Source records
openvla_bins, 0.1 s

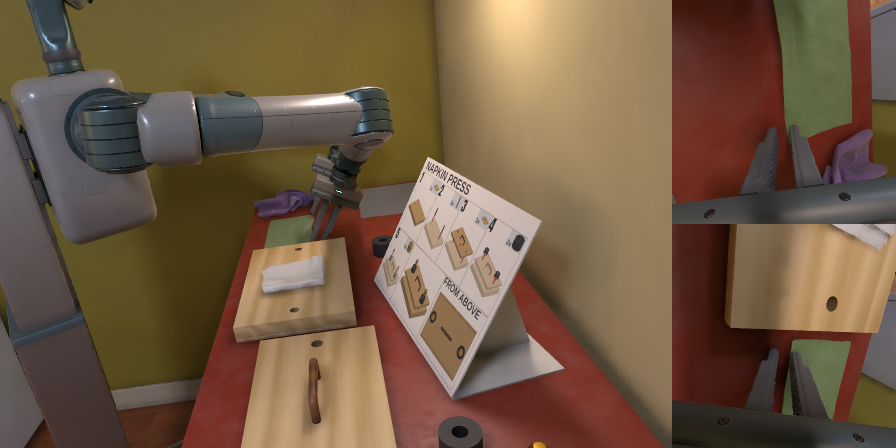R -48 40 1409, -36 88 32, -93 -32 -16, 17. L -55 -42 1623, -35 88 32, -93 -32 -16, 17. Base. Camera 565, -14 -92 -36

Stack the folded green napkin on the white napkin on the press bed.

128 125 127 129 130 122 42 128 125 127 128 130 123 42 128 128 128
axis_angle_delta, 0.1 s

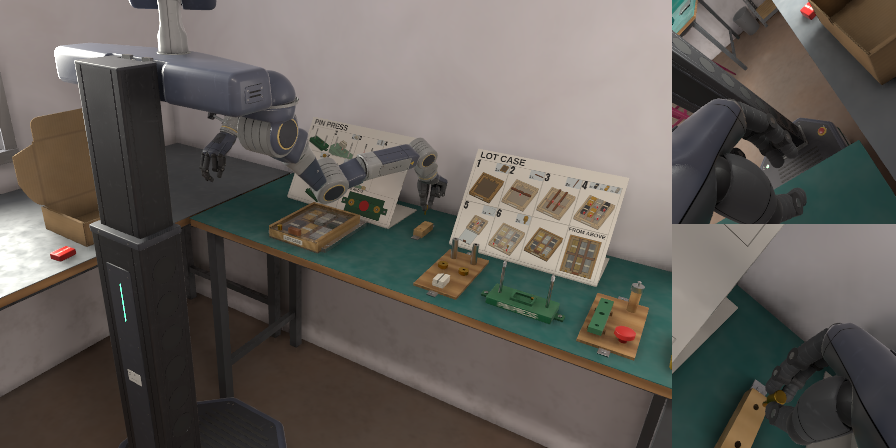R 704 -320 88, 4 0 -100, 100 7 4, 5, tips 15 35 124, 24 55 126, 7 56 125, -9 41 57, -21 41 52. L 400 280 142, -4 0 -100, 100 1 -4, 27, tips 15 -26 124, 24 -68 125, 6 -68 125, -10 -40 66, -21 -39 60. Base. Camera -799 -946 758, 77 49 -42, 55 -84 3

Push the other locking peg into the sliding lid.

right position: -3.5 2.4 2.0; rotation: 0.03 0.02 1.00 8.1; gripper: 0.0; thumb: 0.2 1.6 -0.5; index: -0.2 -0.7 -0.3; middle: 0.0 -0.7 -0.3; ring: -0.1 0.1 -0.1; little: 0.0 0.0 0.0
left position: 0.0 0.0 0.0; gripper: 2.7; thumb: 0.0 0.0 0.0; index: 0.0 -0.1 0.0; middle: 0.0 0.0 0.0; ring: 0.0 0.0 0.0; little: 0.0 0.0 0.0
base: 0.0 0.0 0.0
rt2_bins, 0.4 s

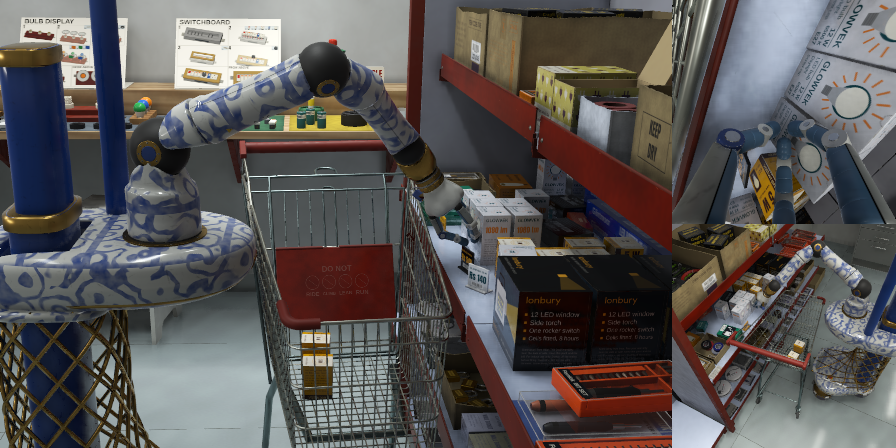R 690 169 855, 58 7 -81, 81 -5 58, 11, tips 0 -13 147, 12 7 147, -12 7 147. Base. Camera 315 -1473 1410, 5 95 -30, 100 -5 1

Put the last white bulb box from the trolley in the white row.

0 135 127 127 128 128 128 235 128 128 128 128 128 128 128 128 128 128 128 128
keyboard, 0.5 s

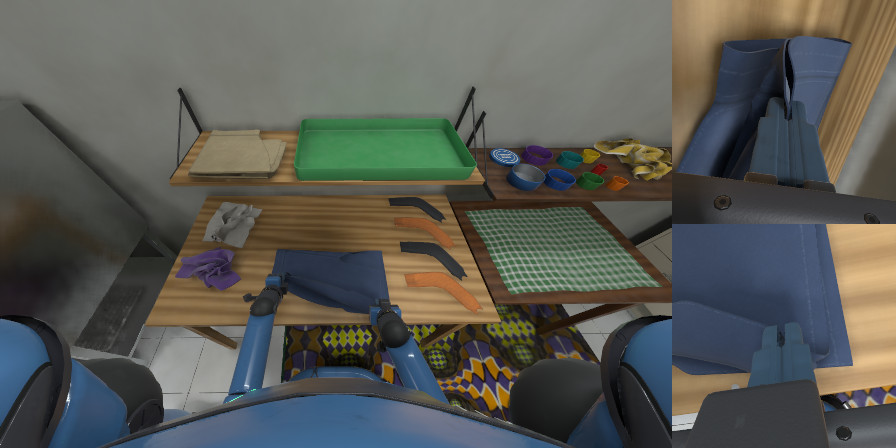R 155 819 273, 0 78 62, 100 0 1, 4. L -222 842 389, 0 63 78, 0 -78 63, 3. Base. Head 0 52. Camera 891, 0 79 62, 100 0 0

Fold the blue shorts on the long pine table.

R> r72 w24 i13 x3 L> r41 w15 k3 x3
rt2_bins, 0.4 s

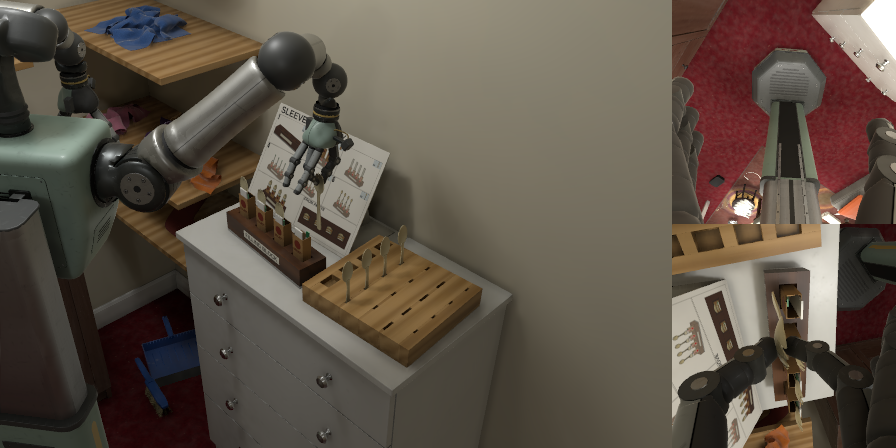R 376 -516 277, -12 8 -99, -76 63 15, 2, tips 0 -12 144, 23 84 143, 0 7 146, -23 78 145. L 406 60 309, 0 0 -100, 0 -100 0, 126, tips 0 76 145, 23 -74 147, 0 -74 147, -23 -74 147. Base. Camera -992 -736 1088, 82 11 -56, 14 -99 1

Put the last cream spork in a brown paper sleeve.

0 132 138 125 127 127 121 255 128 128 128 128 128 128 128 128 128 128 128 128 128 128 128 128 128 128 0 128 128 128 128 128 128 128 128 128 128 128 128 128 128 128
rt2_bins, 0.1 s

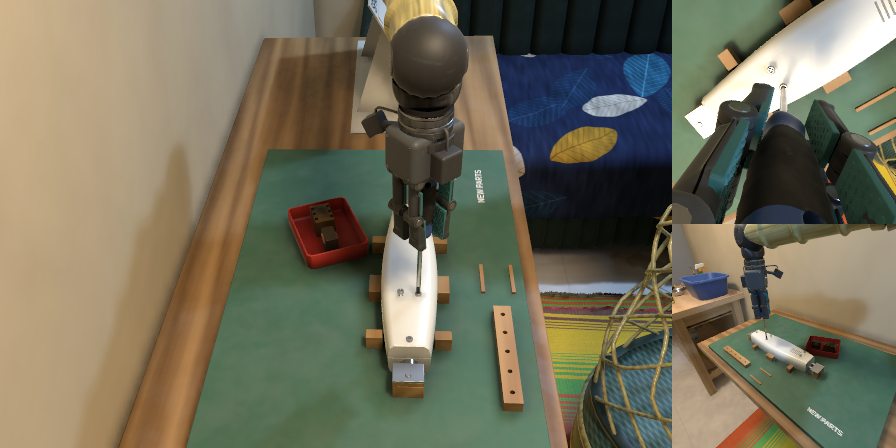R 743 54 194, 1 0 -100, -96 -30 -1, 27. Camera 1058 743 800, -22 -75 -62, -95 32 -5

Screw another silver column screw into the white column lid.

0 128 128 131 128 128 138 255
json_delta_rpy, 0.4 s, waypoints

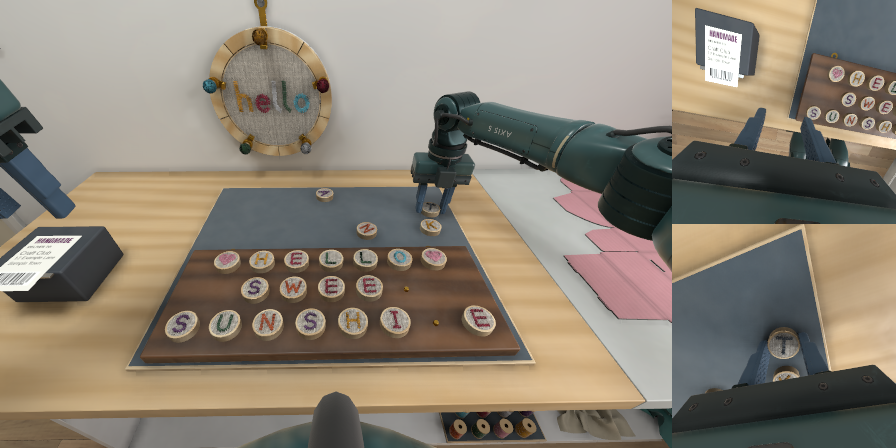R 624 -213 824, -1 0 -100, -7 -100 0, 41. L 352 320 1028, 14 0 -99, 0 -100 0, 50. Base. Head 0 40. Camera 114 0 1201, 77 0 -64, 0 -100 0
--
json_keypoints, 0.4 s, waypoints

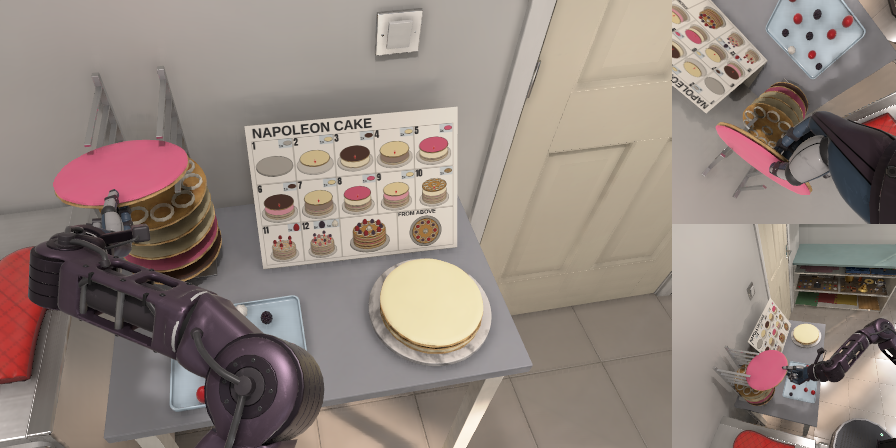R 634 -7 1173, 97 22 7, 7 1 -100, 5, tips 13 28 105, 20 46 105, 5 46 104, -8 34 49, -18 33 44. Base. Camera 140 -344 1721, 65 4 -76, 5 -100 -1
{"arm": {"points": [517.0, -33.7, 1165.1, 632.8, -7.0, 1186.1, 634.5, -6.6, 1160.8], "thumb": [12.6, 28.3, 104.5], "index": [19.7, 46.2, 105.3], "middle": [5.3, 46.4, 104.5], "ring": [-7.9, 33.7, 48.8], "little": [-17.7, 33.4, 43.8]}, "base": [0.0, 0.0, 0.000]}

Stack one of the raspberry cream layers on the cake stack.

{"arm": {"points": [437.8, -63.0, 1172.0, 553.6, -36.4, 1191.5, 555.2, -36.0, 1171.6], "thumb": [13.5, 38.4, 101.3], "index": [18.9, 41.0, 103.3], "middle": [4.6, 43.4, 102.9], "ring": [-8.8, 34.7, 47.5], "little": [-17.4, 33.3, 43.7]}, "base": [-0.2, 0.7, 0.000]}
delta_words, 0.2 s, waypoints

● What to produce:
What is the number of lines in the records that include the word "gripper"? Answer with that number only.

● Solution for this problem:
2